En contraste, el uso que hace Benjamin de la noción de mito presenta la modernidad como una situación que se distingue por la imposibilidad de adoptar una perspectiva. Esto no se debe a una desconfianza en el poder de la reflexión para distanciarse de lo inmediato y poner en tela de juicio sus pretensiones de verdad y validez; al contrario, lo supone. La reflexión hace posible que los seres humanos puedan distanciarse de la naturaleza por medio de prácticas, artefactos y técnicas que, en un primer momento, afirman la libertad y la razón humanas frente a las determinaciones fijas de la naturaleza, pero, en un segundo momento, al desvincularse de todo suelo ontológico, adquieren una apariencia de autonomía y autoridad frente a la cual la adaptación se presenta como la única respuesta viable. El espacio de la ciudad expresa la extrañeza con la cual se vive el encuentro con las propias creaciones:

Las grandes ciudades, cuyo poder incomparablemente apaciguador y estimulante encierra al creador en un recinto de paz, y, junto con la visión del horizonte, también logra quitarle la conciencia de las fuerzas elementales siempre en vela, aparecen penetradas e invadidas por el campo en todas partes […]. La inseguridad, incluso de las zonas animadas, sume por completo al habitante de la ciudad en esa situación opaca y absolutamente aterradora en la que, bajo las inclemencias de la llanura desierta, se ve obligado a enfrentarse a los abortos de la arquitectura urbana.3

Afirmaciones de este tipo pueden invitar a pensar que la postura de Benjamin retoma y prolonga el tema hegeliano y marxista de la alienación (Entfremdung), una suposición que no es del todo incorrecta, siempre y cuando se observe que la lente del mito no enfoca este extrañamiento como una discrepancia ontológica entre aparecer y ser, sino a partir de la relación paradójica entre movimiento y reposo, la cual se hace visible sólo desde la descripción de la experiencia vivida. En la situación mítica, la percepción se siente inmersa en un incesante movimiento de irrupción de novedades (nuevas teorías, nuevos lenguajes, nuevas identidades; en fin, nuevas mercancías), pero su relación con éstas se reduce a comportamientos compulsivos y circulares que no tienen otra finalidad más que la reproducción de la vida en su sentido más orgánico. Así, el capitalismo, por más que se reclame legítimo heredero de los ideales de la Ilustración y la Revolución francesa, es radicalmente mítico: «El capitalismo fue una manifestación de la naturaleza con la que le sobrevino un nuevo sueño onírico a Europa y, con él, una reactivación de las energías míticas».4 Este carácter mítico del capitalismo consiste en ser una forma de relación social que se mantiene estructuralmente a través del vértigo que produce, entendiendo por éste «una perturbación de la percepción del espacio combinada con una ilusión de movimiento».5 La perturbación proviene de la impresión de que no es posible situarse como espectador, que no hay una perspectiva adecuada para la comprensión global de los procesos en los cuales se está inmerso, debido al caótico bombardeo de lo nuevo que se toma como una «aceleración [en la que] ya no hay el aquí y el allá, sólo la confusión mental de lo cercano y lo lejano, el presente y el futuro, lo real y lo irreal»,6 pero en la que no cabe la posibilidad de que emerja algo distinto.

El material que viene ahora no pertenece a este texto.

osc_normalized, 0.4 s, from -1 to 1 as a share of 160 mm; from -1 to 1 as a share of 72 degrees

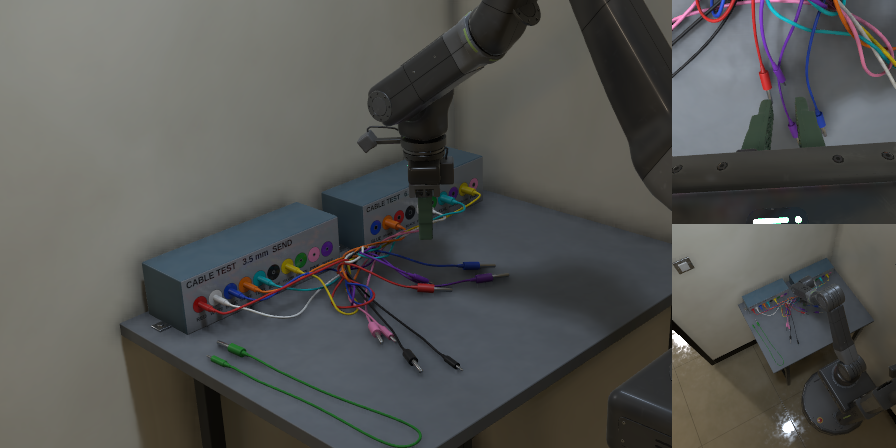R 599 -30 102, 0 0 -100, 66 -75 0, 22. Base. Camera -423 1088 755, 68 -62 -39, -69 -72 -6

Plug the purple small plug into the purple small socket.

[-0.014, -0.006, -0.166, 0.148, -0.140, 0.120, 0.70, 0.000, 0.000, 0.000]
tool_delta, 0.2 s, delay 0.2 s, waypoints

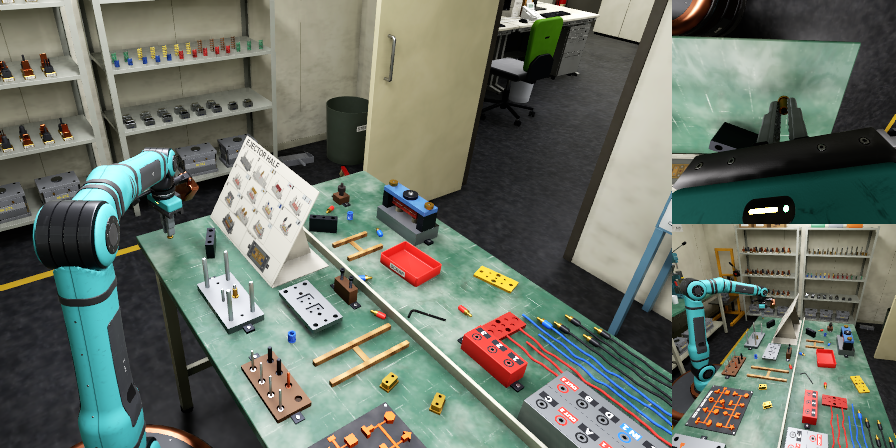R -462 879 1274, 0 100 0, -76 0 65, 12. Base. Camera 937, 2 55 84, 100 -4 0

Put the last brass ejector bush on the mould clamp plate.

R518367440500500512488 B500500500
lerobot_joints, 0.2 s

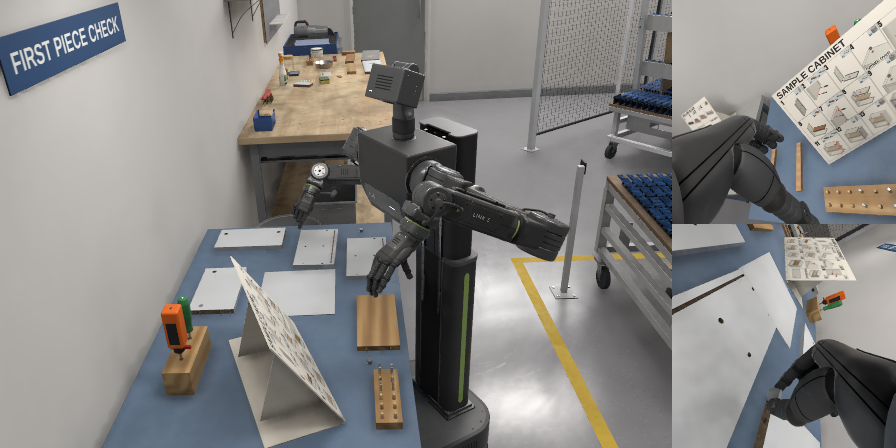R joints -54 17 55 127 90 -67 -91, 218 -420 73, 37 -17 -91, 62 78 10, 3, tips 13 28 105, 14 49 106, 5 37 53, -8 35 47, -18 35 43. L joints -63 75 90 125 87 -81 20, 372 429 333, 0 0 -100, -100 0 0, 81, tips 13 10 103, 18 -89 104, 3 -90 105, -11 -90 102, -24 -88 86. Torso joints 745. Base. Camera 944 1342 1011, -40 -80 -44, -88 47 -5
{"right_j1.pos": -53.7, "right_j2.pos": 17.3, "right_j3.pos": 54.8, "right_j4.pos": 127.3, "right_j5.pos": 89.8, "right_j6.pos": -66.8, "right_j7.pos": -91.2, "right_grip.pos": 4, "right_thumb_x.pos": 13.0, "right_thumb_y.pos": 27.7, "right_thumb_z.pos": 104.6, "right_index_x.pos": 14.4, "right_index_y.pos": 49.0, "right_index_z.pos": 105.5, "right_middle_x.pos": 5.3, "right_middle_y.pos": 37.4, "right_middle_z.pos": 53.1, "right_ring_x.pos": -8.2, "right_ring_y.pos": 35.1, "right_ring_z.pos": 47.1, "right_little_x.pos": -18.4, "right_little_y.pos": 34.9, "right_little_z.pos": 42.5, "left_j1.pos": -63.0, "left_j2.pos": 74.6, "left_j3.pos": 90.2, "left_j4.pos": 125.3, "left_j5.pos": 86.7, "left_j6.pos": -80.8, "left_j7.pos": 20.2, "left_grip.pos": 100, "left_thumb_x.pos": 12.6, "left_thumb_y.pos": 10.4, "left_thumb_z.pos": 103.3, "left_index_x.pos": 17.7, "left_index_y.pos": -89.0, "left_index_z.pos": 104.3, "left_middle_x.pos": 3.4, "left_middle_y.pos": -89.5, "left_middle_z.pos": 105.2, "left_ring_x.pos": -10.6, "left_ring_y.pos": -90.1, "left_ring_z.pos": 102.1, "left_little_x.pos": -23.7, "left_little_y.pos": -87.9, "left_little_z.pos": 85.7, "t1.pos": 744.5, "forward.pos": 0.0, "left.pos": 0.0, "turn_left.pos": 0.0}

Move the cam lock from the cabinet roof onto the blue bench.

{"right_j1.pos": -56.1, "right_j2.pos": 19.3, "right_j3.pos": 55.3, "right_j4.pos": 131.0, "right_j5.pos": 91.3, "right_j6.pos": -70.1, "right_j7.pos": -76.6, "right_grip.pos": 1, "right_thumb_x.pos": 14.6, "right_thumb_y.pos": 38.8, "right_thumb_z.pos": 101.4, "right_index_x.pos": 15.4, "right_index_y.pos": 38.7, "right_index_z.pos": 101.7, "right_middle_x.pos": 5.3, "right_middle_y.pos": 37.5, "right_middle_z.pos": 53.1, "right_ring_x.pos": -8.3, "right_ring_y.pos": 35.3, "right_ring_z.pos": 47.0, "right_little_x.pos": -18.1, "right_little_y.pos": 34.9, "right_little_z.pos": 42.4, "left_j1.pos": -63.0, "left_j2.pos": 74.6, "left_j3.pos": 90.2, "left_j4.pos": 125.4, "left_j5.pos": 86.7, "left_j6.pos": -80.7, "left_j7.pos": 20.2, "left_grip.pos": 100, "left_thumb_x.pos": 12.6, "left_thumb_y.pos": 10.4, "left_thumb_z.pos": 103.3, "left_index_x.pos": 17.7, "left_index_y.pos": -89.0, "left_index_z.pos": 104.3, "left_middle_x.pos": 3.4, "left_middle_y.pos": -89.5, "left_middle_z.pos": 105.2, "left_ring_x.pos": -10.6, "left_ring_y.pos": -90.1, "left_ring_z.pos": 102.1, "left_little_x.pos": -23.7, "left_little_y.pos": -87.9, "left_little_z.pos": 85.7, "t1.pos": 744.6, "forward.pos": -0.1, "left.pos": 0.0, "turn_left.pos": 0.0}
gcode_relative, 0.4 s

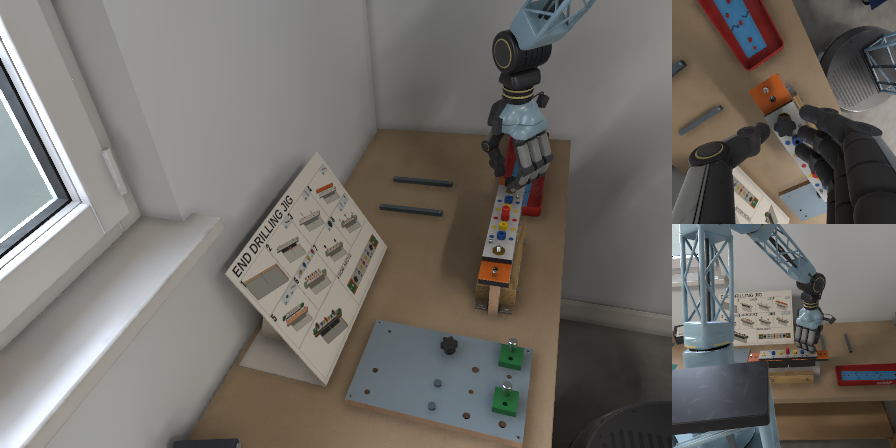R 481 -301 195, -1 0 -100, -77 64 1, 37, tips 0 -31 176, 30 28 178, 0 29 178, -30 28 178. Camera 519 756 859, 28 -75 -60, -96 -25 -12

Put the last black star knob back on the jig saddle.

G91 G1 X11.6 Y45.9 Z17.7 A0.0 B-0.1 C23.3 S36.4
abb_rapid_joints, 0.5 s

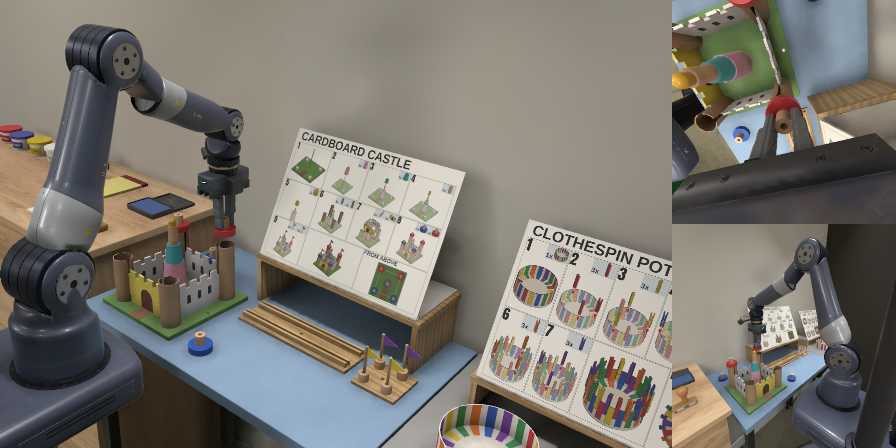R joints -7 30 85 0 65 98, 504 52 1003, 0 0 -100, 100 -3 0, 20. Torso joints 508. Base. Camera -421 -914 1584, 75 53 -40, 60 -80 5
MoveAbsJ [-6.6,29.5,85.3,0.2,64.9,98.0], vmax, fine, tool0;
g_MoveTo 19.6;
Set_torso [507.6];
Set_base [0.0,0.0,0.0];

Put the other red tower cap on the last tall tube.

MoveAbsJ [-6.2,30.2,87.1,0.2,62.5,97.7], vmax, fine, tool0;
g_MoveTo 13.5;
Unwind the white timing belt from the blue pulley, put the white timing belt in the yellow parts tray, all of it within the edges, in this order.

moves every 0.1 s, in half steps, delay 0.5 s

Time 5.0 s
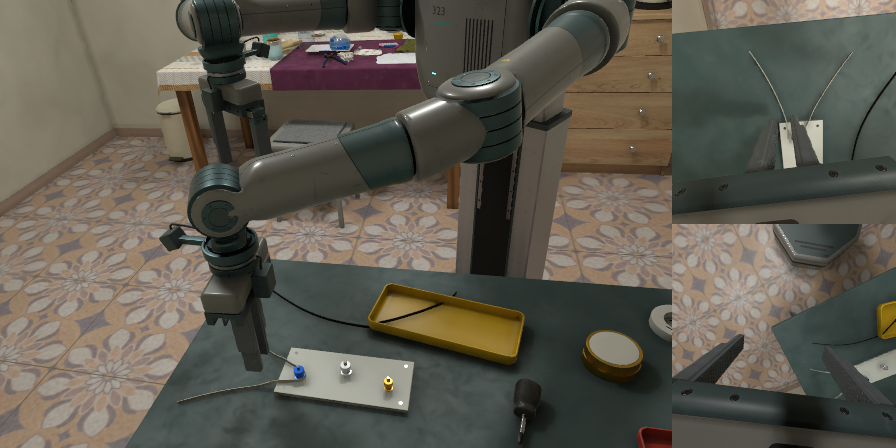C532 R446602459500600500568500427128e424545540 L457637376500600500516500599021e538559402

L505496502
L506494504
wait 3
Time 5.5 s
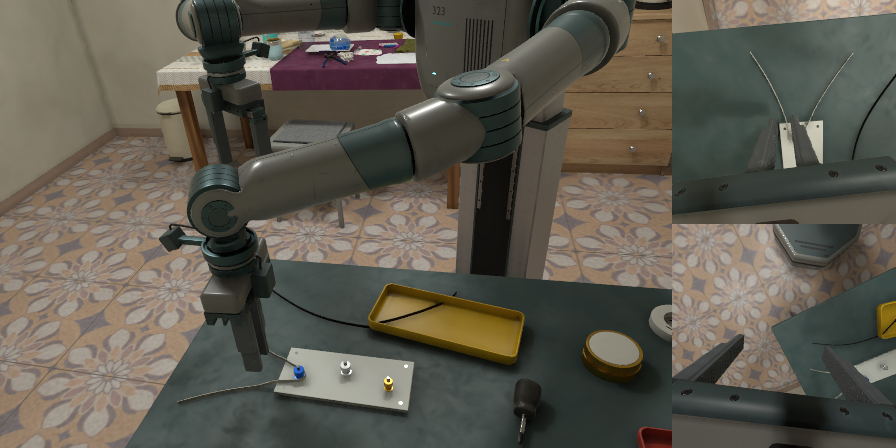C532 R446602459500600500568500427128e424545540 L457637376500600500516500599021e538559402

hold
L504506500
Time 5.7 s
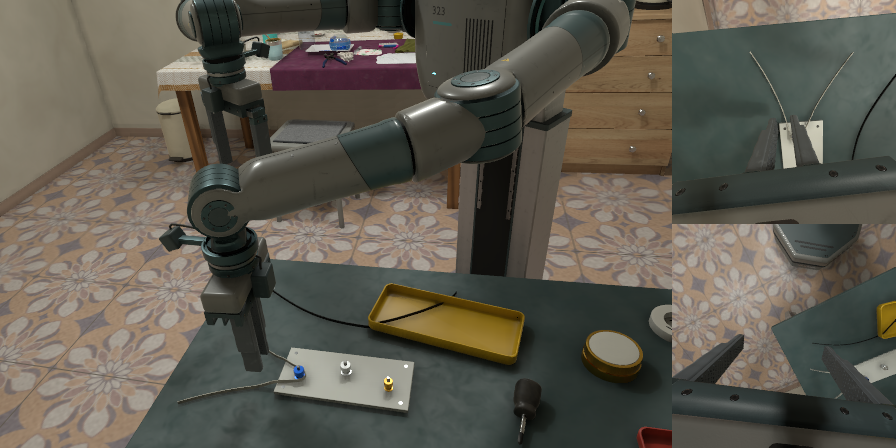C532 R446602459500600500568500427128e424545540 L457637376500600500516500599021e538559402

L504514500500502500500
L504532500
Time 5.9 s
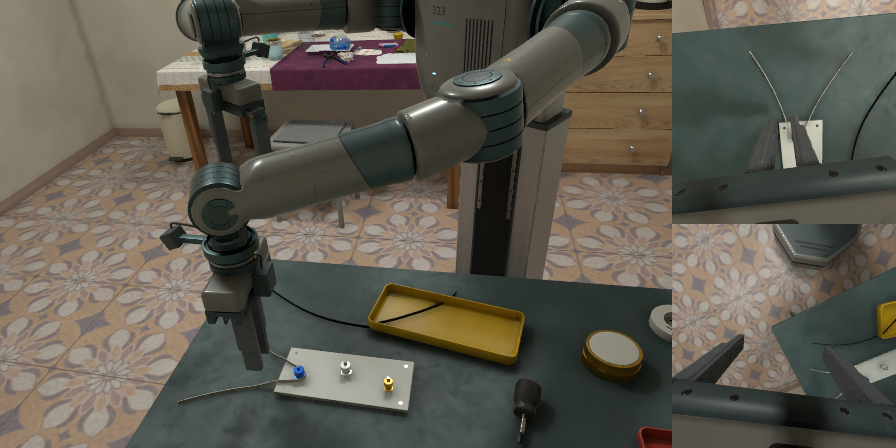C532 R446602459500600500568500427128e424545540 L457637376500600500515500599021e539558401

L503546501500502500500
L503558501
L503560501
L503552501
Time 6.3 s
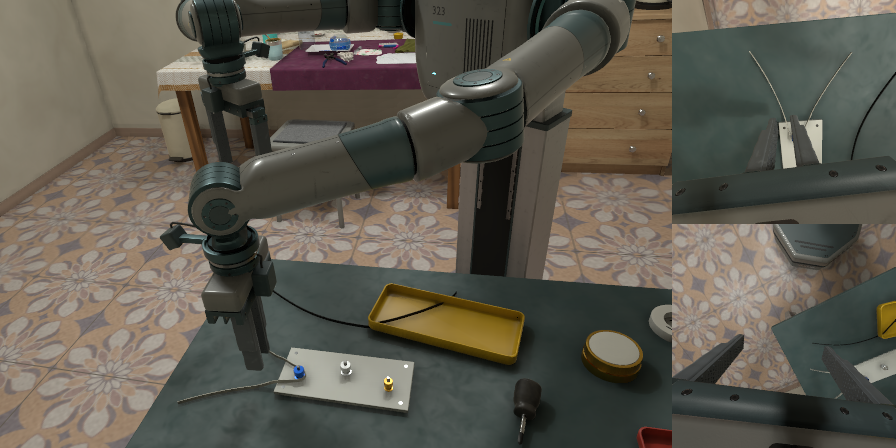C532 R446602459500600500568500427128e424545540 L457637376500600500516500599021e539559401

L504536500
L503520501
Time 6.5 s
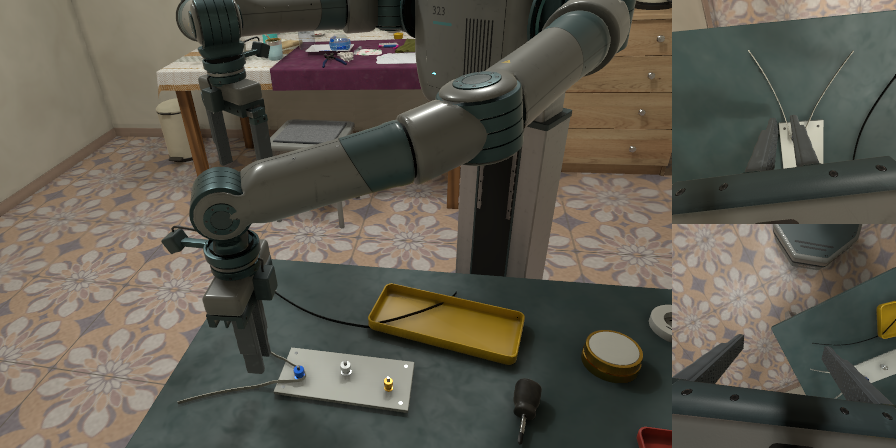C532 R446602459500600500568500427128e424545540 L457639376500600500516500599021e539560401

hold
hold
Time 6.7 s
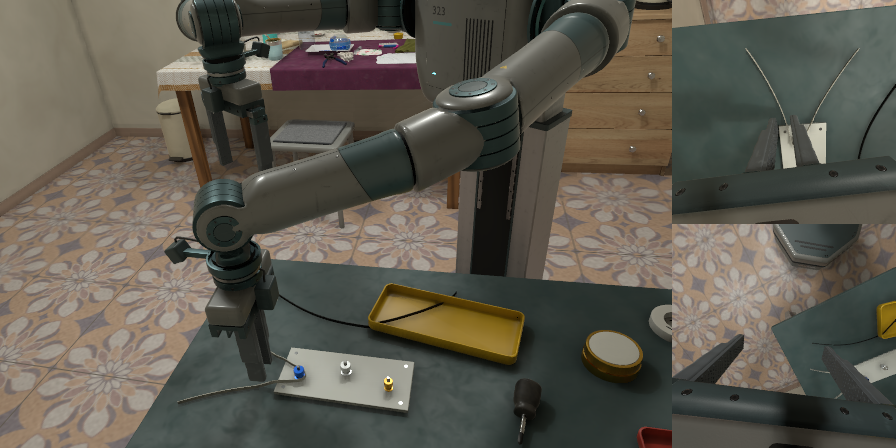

Esta comprensión del mito a partir del efecto de vértigo que produce ilumina el camino que ha de tomar la crítica. Su tarea fundamental no está en señalar los obstáculos para realizar y coordinar los intereses tanto individuales como colectivos, sino en interrumpir el monótono frenesí de su repetición que los hace aparecer como la única forma de vida concebible. Sin embargo, esta otra vida cuya posibilidad abre la crítica no significa volver a la corporalidad, a las emociones, a los vínculos comunitarios, consiste, más bien, en pensarse a partir de la historia; es decir, en reconocer que el problema de la modernidad es no haber cumplido su promesa de vincular razón y libertad, una relación íntima que sólo es posible dentro de la historia. La historia es la destrucción del mito:

…la cuestión no es ampliar lo que es el dominio de la vida […] ni tampoco definir la vida haciéndolo a partir de los momentos […] de lo animal […]. Al concepto de vida sólo se le puede hacer justicia reconociendo vida a todo aquello de lo que hay historia, y una que no es sólo su escenario. Pues, al fin y al cabo, el perímetro de la vida hay que trazarlo a partir de la historia, no a partir de la naturaleza.7

El recurso a la historia llama la atención si se tienen en cuenta las constantes objeciones que dirige Benjamin al historicismo de Keller y Von Ranke, reparos que podrían resumirse en tres puntos:8 en primer lugar, la clausura histórica que efectúa este movimiento al pretender que el propósito de una historia universal es viable debido a que el pasado es un objeto de observación estático e inerte que sólo espera la intervención de los historiadores para ser organizado en una trama inteligible. En segundo lugar, Benjamin critica la suposición de que el conocimiento histórico se obtiene por medio de un acto de «empatía» (Einfühlung), el cual consiste en situarse retrospectivamente en la perspectiva de los participantes en acontecimientos del pasado. Por último, se encuentra la que probablemente sea la impugnación más familiar al historicismo: el mito del progreso, el cual, con base en la concepción estática del pasado mencionada en el primer punto, afirma que la conexión entre éste y el presente tiene que entenderse como un continuum ininterrumpido en el cual la forma del presente es el resultado en el que desembocan de manera inequívoca los acontecimientos pasados. Como sugiere Ranke al respecto: «no puede negarse que a través de toda la historia actúa una especie de poder histórico ejercido por el espíritu humano; es un movimiento que arranca ya de los tiempos primitivos y que puede seguirse a lo largo de la historia con ciertas características de continuidad».9

De manera inicial, parecen claros los motivos de las objeciones de Benjamin al historicismo. En la medida en que la historia se concibe como un discurso cuya objetividad consiste en tomar a los hechos tal y como verdaderamente fueron con el fin de discernir sus relaciones de causa y efecto, el presente se muestra como una situación legítima por completo, pues, aun sus formas de violencia y de dominación, pueden justificarse como el último eslabón de un proceso cuya continuidad puede documentarse mediante fuentes. De tal forma, el presente no sólo exhibe una estructura racional que no podría haber ocurrido de otra manera, sino que ni siquiera podría ser interpelado debido a que la persecución y exterminio de los disidentes, de los vencidos, suele ir acompañada de la desaparición de la marca de historicidad por excelencia para esta concepción objetiva del discurso histórico: el texto. Así pues, los vencedores, al borrar toda huella que pudiera contar como fuente, más que privarlos de un bien, les quitan la posibilidad misma de tener historia.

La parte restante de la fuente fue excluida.